Audiences cheered after the performance. Many of the women delegates from Asia and Australia approached the Ateneo students saying how much they related to the material as they shared their own experiences in their respective spaces.  Some recalled their own mothers who, they felt, also endured the same burdens and problems.  Others were envious that the Ateneo students can express themselves that way within the school setting, something they cannot do in their own school.  The faculty delegates, in turn, wanted to know more about our training process that makes student actors confident, brave, and authentic.  Overall, the Ateneo performance stood out and with it, the kind of education that the Ateneo delivers to its students in the arts.  
 
Conference host Le Quy Duong cites the students’ work before the festival audience.
 
The workshops conducted by the Ateneo faculty added to the luster.  Guelan Luarca regaled delegates with a workshop on “Life Games,” a system he himself created as a tool to facilitate the writing of performance texts in devised productions. Daniel Cortezano drew fans in his workshop on the use of colors in light design as he advised student and faculty participants to break free from the conventional meaning of colors while at the same time remaining sensitive to the cultural meaning of various hues.
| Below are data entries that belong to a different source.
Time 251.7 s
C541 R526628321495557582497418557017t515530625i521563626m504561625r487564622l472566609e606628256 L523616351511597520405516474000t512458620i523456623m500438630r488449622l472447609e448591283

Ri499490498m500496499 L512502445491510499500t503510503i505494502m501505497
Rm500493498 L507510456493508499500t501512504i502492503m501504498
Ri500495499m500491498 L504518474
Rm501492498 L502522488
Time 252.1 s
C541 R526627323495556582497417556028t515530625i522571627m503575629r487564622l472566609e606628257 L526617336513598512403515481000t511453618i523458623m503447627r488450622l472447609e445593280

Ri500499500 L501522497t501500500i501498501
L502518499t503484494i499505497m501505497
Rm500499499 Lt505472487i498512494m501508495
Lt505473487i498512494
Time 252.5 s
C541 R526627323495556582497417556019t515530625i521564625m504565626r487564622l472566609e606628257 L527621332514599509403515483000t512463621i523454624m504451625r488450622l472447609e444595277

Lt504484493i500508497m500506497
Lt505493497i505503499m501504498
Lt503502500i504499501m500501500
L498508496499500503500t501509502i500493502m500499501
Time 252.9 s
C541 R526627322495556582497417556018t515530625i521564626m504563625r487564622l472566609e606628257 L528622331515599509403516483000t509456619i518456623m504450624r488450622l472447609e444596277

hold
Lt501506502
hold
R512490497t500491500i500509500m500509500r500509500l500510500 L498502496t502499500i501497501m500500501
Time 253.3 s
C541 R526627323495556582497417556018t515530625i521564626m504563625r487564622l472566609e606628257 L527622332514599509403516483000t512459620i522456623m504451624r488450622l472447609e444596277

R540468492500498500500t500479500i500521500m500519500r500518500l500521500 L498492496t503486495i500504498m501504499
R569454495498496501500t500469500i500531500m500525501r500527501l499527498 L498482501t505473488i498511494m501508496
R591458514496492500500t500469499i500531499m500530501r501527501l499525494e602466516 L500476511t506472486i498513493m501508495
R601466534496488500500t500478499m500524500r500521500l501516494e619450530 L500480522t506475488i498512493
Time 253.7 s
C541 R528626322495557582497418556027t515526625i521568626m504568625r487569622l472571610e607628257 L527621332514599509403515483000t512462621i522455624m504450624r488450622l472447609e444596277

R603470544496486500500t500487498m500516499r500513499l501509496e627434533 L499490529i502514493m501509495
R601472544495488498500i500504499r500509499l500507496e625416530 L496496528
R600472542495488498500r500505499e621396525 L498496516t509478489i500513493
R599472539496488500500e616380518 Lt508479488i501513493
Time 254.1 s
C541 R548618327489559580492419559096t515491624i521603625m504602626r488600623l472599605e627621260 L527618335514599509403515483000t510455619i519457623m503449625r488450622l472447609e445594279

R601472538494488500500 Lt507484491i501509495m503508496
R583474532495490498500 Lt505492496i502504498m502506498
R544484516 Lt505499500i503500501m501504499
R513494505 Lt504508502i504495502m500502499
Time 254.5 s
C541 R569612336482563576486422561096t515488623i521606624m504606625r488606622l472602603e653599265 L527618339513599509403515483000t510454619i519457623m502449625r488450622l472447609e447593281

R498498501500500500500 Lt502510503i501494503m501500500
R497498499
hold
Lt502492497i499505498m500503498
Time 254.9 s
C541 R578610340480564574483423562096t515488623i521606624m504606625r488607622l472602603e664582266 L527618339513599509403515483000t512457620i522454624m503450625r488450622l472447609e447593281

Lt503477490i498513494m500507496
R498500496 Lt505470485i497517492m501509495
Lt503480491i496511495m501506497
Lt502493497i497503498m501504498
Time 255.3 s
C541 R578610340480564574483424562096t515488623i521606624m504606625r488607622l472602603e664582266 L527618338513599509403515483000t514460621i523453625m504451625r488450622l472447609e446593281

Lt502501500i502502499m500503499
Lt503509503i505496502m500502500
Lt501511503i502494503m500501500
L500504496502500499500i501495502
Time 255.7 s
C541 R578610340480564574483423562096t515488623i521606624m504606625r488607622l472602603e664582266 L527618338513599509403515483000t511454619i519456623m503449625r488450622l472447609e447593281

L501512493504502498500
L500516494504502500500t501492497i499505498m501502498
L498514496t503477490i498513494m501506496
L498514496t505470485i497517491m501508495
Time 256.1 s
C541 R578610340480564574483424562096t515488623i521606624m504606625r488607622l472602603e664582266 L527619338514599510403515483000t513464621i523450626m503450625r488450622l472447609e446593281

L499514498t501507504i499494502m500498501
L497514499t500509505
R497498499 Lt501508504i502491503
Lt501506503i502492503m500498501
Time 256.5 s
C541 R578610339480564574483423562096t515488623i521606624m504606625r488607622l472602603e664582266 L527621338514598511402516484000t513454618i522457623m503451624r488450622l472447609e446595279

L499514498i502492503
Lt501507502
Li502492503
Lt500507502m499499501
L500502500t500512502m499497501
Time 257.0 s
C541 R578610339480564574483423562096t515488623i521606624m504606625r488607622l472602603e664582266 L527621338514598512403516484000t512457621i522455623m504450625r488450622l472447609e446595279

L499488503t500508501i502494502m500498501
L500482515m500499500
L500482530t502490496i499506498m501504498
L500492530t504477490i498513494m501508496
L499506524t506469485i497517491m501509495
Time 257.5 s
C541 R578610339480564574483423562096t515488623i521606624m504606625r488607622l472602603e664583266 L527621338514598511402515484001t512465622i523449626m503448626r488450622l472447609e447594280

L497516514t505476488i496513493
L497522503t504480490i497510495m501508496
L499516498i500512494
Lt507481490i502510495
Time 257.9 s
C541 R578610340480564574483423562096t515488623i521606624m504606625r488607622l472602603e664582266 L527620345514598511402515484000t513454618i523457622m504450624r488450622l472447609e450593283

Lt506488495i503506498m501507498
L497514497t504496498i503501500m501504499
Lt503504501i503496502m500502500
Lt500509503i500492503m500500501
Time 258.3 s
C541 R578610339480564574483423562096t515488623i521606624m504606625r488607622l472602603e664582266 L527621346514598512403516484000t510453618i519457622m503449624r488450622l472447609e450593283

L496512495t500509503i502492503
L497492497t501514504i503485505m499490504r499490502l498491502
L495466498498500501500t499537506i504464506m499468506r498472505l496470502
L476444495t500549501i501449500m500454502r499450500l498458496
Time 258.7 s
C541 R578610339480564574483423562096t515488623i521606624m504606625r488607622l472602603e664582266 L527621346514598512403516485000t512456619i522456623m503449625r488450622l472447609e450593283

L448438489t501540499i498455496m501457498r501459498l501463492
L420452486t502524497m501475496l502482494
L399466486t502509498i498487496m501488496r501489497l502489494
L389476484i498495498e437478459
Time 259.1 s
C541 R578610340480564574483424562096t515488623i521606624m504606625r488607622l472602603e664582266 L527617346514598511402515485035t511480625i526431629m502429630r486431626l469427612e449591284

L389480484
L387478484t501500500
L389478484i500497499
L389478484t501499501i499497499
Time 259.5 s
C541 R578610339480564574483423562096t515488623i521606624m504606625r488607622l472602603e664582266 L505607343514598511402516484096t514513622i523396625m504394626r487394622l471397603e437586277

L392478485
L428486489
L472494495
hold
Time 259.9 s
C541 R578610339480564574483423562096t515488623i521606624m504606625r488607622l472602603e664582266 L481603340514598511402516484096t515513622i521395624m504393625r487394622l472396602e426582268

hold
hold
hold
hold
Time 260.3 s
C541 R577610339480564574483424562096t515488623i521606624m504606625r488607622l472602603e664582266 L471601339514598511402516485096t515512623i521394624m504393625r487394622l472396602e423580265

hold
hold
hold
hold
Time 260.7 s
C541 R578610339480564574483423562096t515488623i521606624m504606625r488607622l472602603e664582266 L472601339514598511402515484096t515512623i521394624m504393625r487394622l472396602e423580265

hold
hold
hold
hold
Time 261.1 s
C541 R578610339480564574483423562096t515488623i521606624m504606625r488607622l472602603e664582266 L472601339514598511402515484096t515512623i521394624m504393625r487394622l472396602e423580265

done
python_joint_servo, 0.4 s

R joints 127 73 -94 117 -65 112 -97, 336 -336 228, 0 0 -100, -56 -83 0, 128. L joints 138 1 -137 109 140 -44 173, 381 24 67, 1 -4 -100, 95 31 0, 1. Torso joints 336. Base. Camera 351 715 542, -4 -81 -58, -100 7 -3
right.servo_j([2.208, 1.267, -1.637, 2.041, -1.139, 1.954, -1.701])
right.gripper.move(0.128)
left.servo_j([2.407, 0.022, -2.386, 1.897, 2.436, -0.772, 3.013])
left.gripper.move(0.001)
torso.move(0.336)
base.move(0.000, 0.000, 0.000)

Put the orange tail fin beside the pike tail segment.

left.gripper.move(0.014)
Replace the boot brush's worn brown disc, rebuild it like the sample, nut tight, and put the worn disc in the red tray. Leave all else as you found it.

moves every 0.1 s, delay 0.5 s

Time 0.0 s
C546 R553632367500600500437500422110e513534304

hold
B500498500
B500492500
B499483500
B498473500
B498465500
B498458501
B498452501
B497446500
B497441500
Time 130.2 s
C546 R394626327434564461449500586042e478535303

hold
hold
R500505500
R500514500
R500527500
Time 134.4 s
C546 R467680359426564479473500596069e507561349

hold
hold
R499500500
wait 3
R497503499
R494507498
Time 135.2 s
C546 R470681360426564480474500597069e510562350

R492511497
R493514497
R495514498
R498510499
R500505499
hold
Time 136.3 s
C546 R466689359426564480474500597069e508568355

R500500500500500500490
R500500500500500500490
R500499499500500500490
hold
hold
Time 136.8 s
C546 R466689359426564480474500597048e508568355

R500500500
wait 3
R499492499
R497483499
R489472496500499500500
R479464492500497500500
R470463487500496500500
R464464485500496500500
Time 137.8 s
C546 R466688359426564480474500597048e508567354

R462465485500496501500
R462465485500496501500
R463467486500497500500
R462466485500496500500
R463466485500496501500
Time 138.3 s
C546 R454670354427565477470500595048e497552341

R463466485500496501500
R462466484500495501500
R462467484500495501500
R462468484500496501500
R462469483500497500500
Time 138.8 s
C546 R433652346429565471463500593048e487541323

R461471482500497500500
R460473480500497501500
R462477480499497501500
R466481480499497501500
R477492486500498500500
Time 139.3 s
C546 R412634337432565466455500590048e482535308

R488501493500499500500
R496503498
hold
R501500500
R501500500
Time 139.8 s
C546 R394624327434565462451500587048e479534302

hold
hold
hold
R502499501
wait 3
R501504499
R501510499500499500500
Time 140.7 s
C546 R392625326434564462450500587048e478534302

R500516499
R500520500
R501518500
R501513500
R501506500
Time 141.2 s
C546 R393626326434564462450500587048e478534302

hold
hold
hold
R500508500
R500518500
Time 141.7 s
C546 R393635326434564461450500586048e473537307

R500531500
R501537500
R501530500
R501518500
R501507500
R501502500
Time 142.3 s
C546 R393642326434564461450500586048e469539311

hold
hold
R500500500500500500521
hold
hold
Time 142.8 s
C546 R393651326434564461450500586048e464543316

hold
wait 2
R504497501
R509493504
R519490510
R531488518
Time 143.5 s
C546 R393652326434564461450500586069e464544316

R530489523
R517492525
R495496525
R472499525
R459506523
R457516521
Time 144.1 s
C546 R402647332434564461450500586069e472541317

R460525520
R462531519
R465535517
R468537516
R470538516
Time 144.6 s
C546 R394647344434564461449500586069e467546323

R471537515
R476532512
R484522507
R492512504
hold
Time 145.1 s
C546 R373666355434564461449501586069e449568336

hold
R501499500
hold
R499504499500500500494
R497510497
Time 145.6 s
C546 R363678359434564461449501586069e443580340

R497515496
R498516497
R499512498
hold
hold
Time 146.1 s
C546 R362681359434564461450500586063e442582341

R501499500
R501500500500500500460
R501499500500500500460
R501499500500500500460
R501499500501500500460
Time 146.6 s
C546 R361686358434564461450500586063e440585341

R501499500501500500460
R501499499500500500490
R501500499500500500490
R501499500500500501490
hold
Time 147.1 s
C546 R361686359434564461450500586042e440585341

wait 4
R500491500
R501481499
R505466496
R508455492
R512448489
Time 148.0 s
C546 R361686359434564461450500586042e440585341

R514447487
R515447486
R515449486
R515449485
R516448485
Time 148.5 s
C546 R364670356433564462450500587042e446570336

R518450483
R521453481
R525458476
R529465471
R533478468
Cortezano also helped several schools to set up and light their productions, and for his work got special recognition during the festival’s closing ceremony.   Both Cortezano and Luarca were just as active in networking with faculty members of different schools.  The results of this networking will resonate in the coming years as these exchanges become formal, thus helping Ateneo Theater Arts enrich student training in acting, movement, direction, and design.  
 
D Cortezano with fellow technical experts from Australia and Vietnamese guide, Tranh Ah (far left)
 
Ateneo students with actors from Taiwan National University of the Arts
 
Ateneo actors with a student puppeteer from the Shanghai Theater Academy
 
The Ateneo team with delegates from the National School of Drama, India.
 
Ricardo Abad moderating a Q&A after a performance from Mongolia.
 
The students learned a lot, too.  Options for performance opened for them, and with it came a greater respect for traditional performance styles, the courage to venture into themes outside their immediate biographical experiences, and the numerous opportunities to share and do theater with newly-found peers from twenty schools in the Asia-Pacific region -- including those from another Philippine group, the Integrated Performing Arts Guild MSU-IIT.    That they are able to gather ideas and insights from the festival for their future work is indeed one of the reasons why the Asia-Pacific Bond of Theater Schools came about in the first place.
 
Ateneo students with other delegates doing a Laban movement exercise with a Korean teacher
 
Meanwhile, the heads of delegation conducted their own meetings to discuss ways to make future APB festivals a more effective vehicle for learning and a way to make Asia-Pacific theater more visible in the larger international theater scene.  They also elected a new set of officers to lead the association for the next two years.  When the votes were cast, Ricardo Abad emerged as APB President.  That’s another story to tell and one that does not overshadow the amazing performance of Team Ateneo in Hanoi during the autumn of 2019.  
 
One big fight! 
 
A final dinner to cap an amazing week in Hanoi.